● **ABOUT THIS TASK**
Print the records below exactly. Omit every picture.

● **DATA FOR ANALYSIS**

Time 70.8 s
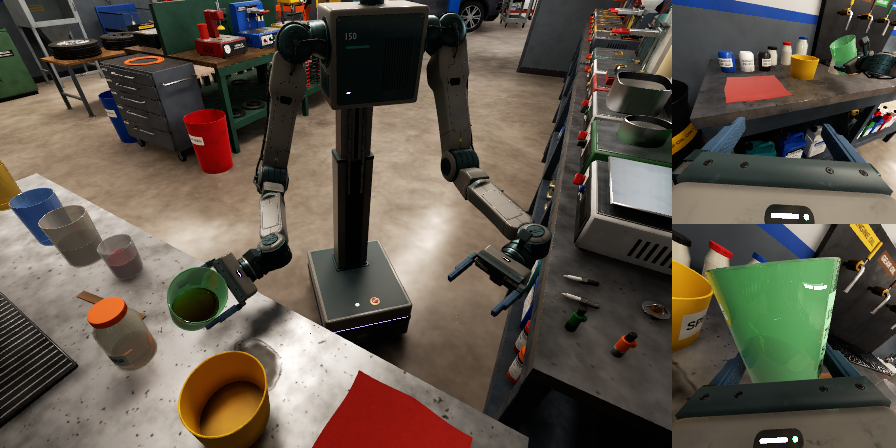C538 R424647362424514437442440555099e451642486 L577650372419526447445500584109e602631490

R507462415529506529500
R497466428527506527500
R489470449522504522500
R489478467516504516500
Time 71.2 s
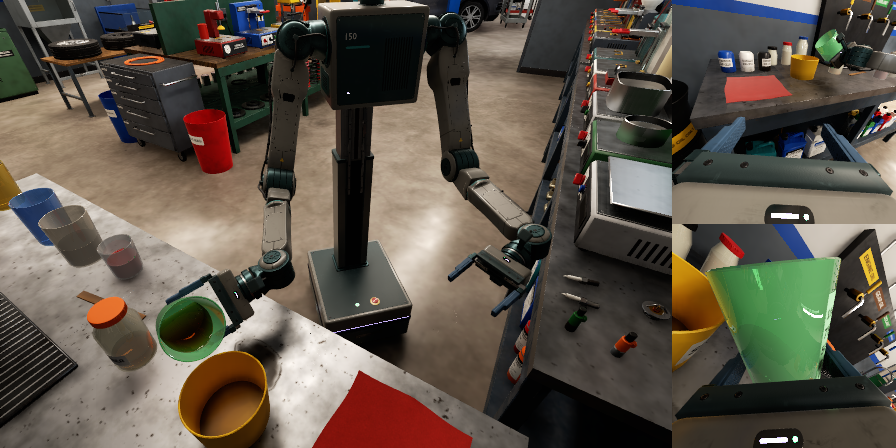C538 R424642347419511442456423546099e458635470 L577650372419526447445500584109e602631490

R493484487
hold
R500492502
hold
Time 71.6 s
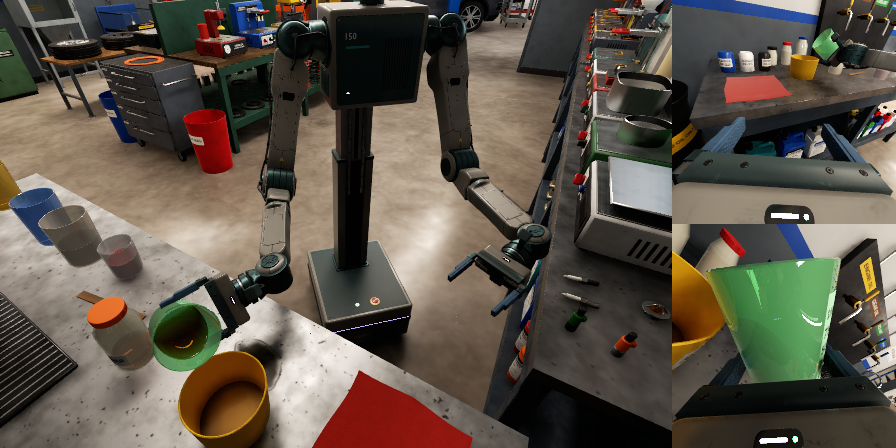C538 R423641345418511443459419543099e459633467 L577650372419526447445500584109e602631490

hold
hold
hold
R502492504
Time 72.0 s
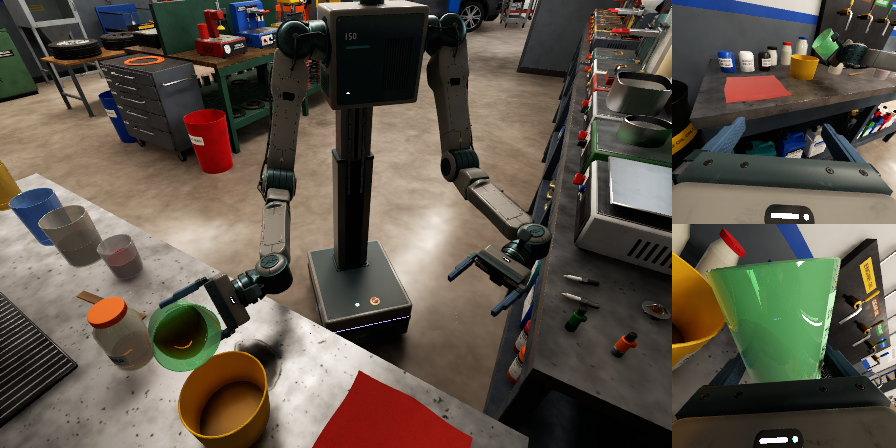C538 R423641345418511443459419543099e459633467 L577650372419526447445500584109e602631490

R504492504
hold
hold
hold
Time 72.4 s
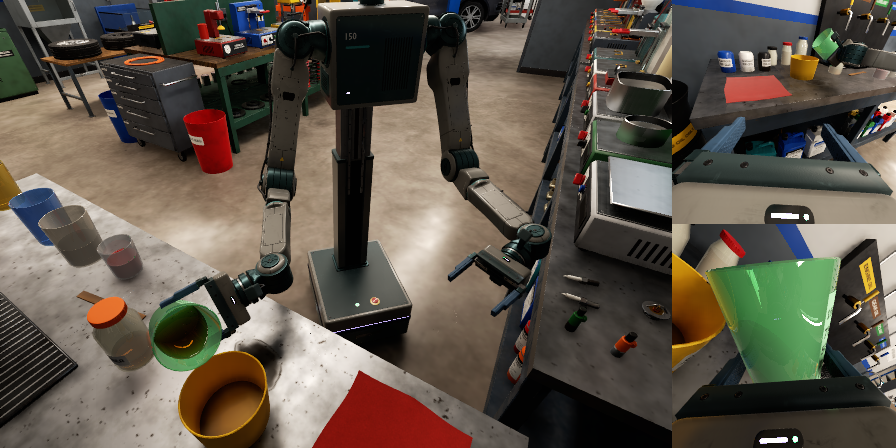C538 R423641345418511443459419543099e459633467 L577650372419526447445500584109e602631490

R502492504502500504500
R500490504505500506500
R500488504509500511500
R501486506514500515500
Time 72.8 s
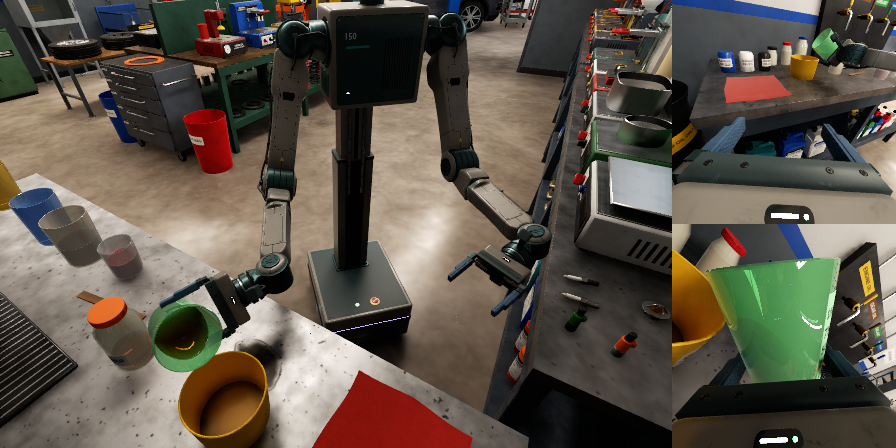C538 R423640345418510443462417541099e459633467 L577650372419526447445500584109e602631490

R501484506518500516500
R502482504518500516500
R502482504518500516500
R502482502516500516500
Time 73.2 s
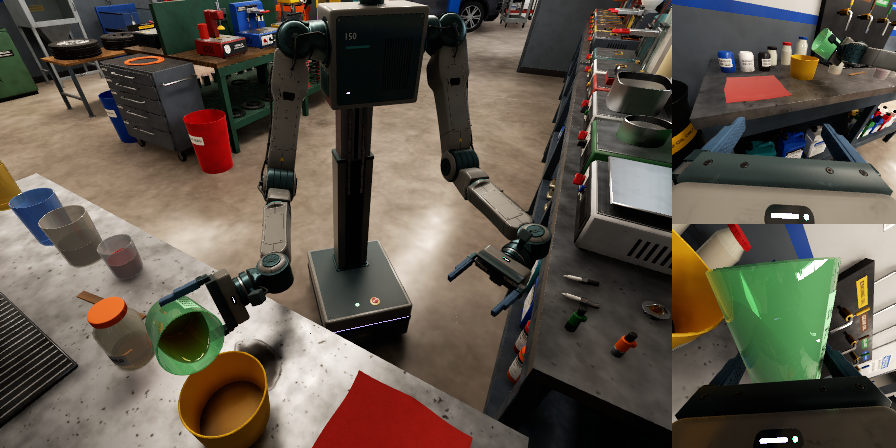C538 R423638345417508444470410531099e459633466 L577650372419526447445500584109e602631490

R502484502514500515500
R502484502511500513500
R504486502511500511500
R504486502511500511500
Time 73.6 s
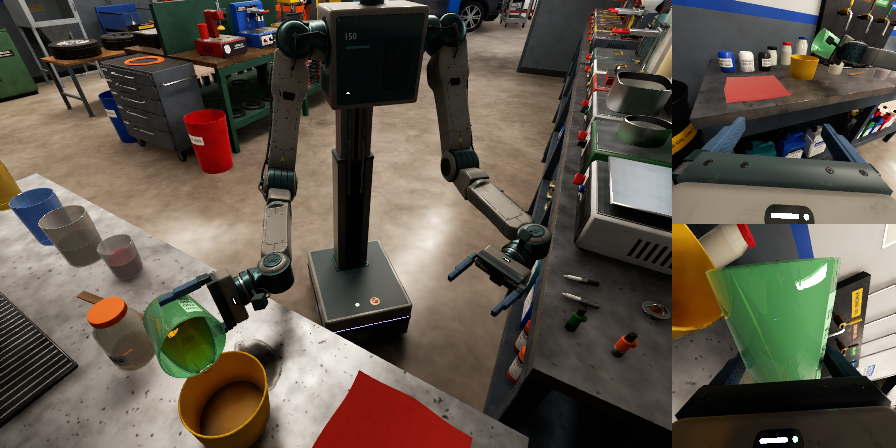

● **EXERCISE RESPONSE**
Time 70.8 s
C538 R424647362424514437442440555099e451642486 L577650372419526447445500584109e602631490

R507462415529506529500
R497466428527506527500
R489470449522504522500
R489478467516504516500
Time 71.2 s
C538 R424642347419511442456423546099e458635470 L577650372419526447445500584109e602631490

R493484487
hold
R500492502
hold
Time 71.6 s
C538 R423641345418511443459419543099e459633467 L577650372419526447445500584109e602631490

hold
hold
hold
R502492504
Time 72.0 s
C538 R423641345418511443459419543099e459633467 L577650372419526447445500584109e602631490

R504492504
hold
hold
hold
Time 72.4 s
C538 R423641345418511443459419543099e459633467 L577650372419526447445500584109e602631490

R502492504502500504500
R500490504505500506500
R500488504509500511500
R501486506514500515500
Time 72.8 s
C538 R423640345418510443462417541099e459633467 L577650372419526447445500584109e602631490

R501484506518500516500
R502482504518500516500
R502482504518500516500
R502482502516500516500
Time 73.2 s
C538 R423638345417508444470410531099e459633466 L577650372419526447445500584109e602631490

R502484502514500515500
R502484502511500513500
R504486502511500511500
R504486502511500511500
Time 73.6 s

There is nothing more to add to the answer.